De l’influence des rayons gamma sur

le comportement des marguerites,

Paul Newman, 1973

Ce qu’est le cœur de Simon Limbres, ce cœur humain, depuis que sa cadence s’est accélérée à l’instant de la naissance quand d’autres cœurs au-dehors accéléraient de même, saluant l’événement, ce qu’est ce cœur, ce qui l’a fait bondir, vomir, grossir, valser léger comme une plume ou peser comme une pierre, ce qui l’a étourdi, ce qui l’a fait fondre – l’amour ; ce qu’est le cœur de Simon Limbres, ce qu’il a filtré, enregistré, archivé, boîte noire d’un corps de vingt ans, personne ne le sait au juste, seule une image en mouvement créée par ultrason pourrait en renvoyer l’écho, en faire voir la joie qui dilate et la tristesse qui resserre, seul le tracé papier d’un électrocardiogramme déroulé depuis le commencement pourrait en signer la forme, en décrire la dépense et l’effort, l’émotion qui précipite, l’énergie prodiguée pour se comprimer près de cent mille fois par jour et faire circuler chaque minute jusqu’à cinq litres de sang, oui, seule cette ligne-là pourrait en donner un récit, en profiler la vie, vie de flux et de reflux, vie de vannes et de clapets, vie de pulsations, quand le cœur de Simon Limbres, ce cœur humain, lui, échappe aux machines, nul ne saurait prétendre le connaître, et cette nuit-là, nuit sans étoiles, alors qu’il gelait à pierre fendre sur l’estuaire et le pays de Caux, alors qu’une houle sans reflets roulait le long des falaises, alors que le plateau continental reculait, dévoilant ses rayures géologiques, il faisait entendre le rythme régulier d’un organe qui se repose, d’un muscle qui lentement se recharge – un pouls probablement inférieur à cinquante battements par minute – quand l’alarme d’un portable s’est déclenchée au pied d’un lit étroit, l’écho d’un sonar inscrivant en bâtonnets luminescents sur l’écran tactile les chiffres 05:50, et quand soudain tout s’est emballé.
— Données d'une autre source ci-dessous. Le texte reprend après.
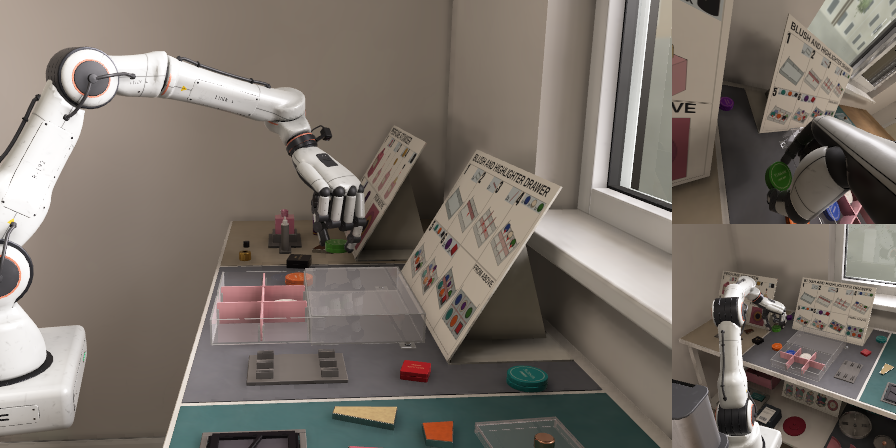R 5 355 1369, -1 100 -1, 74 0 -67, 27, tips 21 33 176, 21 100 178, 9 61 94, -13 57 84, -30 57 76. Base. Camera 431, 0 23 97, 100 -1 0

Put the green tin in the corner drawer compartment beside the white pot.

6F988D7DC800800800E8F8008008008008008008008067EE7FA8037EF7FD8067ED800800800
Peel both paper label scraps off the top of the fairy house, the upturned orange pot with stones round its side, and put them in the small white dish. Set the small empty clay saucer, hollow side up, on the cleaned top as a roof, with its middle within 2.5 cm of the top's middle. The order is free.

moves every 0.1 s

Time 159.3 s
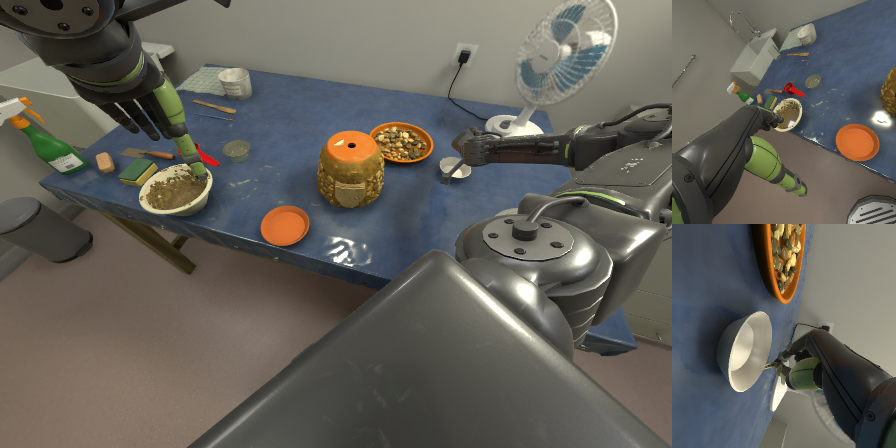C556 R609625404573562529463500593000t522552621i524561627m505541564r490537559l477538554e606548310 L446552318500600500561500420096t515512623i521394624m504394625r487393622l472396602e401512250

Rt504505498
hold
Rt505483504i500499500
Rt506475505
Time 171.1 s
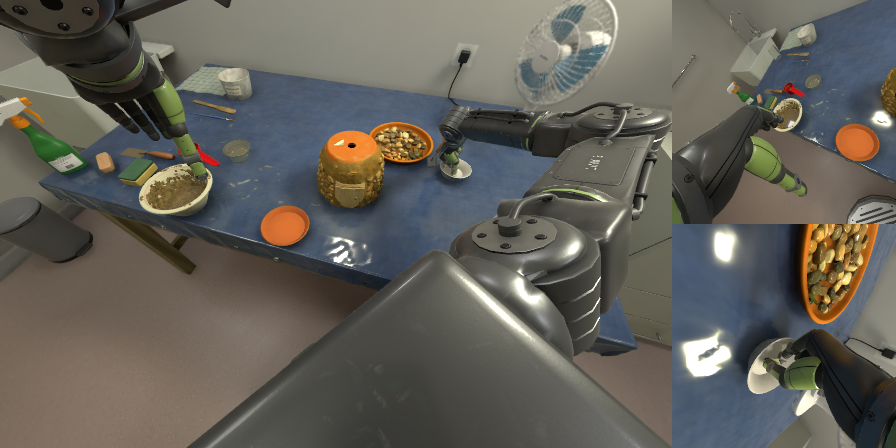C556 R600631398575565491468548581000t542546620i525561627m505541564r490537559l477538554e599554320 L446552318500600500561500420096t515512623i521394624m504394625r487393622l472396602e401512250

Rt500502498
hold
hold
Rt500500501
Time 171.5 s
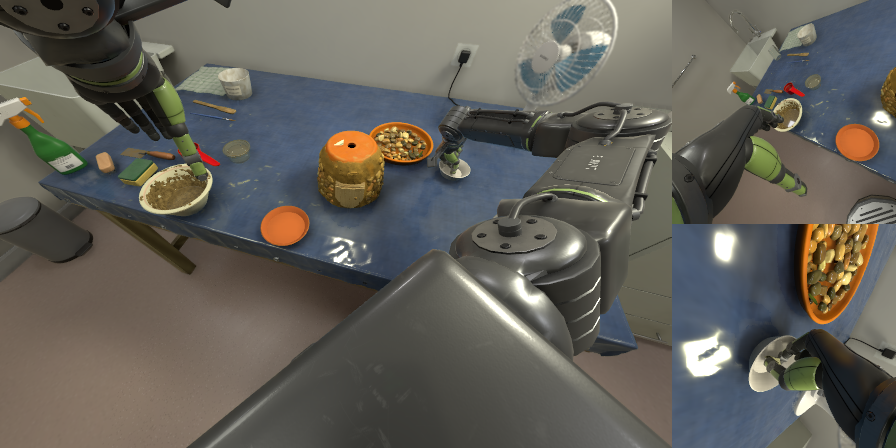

Cette nuit-là donc, une camionnette freine sur un parking désert, s’immobilise de travers, les portières avant claquent tandis que coulisse une ouverture latérale, trois silhouettes surgissent, trois ombres découpées sur l’obscurité et saisies par le froid – février glacial, rhinite liquide, dormir habillé –, des garçons semble-t-il, qui zippent leur blouson jusqu’au menton, déroulent leur bonnet au ras des cils, glissent sous la laine polaire le haut charnu de leurs oreilles et, soufflant dans leur mains jointes en cornet, vont s’orienter face à la mer, laquelle n’est encore que du bruit à cette heure, du bruit et du noir.

 

Des garçons, ça se voit maintenant. Ils se sont alignés derrière le muret qui sépare le parking de la plage, piétinent et respirent fort, narines douloureuses à force de tuyauter l’iode et le froid, et ils sondent cette étendue obscure où il n’est nul tempo, hormis le fracas de la vague qui explose, ce vacarme qui force dans l’écroulement final, scrutent ce qui gronde au-devant d’eux, cette clameur dingue où il n’est rien sur quoi poser le regard, rien, hormis peut-être la lisière blanchâtre, mousseuse, milliards d’atomes catapultés les uns contre les autres dans un halo phosphorescent, et assommés par l’hiver au sortir du camion, étourdis par la nuit marine, les trois garçons maintenant se ressaisissent, règlent leur vision, leur écoute, évaluent ce qui les attend, le swell, jaugent la houle à l’oreille, estiment son indice de déferlement, son coefficient de profondeur, et se souviennent que les vagues formées au large progressent toujours plus vite que les bateaux les plus rapides.